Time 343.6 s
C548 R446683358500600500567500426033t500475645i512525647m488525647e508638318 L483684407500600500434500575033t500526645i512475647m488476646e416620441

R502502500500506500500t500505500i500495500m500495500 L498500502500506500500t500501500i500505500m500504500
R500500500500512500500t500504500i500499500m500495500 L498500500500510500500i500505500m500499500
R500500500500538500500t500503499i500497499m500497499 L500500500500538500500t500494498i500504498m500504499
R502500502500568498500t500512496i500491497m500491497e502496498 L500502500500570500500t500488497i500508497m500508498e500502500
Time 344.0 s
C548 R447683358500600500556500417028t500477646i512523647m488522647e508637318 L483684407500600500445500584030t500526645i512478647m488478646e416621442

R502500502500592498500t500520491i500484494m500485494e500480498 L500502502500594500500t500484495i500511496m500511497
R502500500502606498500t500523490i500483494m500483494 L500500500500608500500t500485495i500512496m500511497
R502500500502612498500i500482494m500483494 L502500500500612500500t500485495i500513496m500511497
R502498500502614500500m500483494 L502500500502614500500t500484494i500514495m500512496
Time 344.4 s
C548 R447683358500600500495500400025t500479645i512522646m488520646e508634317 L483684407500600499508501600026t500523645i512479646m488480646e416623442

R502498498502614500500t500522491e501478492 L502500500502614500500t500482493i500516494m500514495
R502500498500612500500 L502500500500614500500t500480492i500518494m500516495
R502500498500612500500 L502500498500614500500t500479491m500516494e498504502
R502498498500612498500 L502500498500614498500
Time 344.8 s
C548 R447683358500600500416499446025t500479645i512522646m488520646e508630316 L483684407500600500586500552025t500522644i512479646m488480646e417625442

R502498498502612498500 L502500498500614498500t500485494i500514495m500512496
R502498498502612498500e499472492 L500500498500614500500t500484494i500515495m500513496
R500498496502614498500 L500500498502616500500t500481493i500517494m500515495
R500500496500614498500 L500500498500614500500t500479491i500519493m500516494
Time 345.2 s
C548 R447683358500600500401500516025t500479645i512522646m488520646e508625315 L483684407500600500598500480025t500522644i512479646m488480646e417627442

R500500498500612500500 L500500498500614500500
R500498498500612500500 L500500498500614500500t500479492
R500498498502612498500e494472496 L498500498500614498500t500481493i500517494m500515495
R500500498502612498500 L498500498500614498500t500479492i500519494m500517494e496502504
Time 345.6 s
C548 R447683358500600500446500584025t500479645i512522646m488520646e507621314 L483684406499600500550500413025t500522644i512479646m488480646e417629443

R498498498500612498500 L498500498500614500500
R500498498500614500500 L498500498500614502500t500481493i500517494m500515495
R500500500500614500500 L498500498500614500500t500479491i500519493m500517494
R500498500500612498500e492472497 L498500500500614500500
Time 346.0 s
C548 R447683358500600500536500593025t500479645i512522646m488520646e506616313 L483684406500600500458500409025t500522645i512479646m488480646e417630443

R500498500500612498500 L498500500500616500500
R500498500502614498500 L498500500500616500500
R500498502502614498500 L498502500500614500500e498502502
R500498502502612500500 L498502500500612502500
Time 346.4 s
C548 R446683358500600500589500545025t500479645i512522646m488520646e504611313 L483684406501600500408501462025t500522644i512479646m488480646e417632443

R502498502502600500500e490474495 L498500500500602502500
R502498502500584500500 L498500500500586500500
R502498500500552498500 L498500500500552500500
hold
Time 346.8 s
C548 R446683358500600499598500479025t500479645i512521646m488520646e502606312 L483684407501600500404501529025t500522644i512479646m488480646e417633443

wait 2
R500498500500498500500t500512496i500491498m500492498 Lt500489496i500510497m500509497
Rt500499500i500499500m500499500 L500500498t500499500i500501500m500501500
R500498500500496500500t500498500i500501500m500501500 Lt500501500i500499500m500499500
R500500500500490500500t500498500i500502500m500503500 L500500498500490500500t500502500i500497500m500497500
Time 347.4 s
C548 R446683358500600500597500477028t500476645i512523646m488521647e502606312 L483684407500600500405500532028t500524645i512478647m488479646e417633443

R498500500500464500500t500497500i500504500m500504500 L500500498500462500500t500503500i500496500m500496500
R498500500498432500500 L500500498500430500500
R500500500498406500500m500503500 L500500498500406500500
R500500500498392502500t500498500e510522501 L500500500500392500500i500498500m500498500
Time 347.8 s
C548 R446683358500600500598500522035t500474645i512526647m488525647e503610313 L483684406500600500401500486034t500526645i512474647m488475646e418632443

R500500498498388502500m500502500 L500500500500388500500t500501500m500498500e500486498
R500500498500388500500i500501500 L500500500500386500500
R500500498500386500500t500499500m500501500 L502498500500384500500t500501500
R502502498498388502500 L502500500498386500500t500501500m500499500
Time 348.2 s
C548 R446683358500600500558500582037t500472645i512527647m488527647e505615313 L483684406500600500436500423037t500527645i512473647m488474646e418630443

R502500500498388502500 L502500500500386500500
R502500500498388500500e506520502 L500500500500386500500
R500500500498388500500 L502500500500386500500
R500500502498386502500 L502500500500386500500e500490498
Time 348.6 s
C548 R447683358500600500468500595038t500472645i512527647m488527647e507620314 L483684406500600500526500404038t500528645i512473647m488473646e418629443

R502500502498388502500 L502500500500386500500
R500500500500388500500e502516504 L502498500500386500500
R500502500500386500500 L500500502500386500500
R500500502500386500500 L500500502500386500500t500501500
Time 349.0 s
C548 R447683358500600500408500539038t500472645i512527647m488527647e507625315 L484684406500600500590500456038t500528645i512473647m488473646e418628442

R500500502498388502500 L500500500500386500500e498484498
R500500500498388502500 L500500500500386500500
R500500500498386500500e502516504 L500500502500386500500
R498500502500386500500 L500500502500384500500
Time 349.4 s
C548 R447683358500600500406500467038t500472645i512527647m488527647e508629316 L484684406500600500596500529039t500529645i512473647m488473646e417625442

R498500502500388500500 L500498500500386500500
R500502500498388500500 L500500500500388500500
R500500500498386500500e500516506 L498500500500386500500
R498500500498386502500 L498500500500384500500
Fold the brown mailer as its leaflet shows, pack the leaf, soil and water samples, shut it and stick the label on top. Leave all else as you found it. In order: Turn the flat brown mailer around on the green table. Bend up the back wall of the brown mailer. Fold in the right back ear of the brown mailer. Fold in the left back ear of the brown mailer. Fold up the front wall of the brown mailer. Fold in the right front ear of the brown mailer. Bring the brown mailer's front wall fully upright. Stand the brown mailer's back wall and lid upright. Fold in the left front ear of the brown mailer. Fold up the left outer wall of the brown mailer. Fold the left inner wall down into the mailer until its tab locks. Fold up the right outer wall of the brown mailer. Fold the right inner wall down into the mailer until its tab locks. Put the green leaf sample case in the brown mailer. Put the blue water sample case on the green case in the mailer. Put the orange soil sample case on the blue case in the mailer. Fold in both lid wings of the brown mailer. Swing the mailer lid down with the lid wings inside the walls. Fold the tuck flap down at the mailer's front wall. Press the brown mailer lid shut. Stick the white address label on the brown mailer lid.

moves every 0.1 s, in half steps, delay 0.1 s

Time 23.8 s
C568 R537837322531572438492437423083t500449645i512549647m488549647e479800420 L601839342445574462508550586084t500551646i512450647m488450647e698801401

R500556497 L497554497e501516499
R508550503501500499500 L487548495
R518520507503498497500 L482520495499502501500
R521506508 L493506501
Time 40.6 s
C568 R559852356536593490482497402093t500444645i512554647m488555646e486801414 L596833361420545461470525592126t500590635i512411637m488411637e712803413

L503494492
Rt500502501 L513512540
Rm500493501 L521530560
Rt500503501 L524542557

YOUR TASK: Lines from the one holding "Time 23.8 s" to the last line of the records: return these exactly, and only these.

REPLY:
Time 23.8 s
C568 R537837322531572438492437423083t500449645i512549647m488549647e479800420 L601839342445574462508550586084t500551646i512450647m488450647e698801401

R500556497 L497554497e501516499
R508550503501500499500 L487548495
R518520507503498497500 L482520495499502501500
R521506508 L493506501
Time 40.6 s
C568 R559852356536593490482497402093t500444645i512554647m488555646e486801414 L596833361420545461470525592126t500590635i512411637m488411637e712803413

L503494492
Rt500502501 L513512540
Rm500493501 L521530560
Rt500503501 L524542557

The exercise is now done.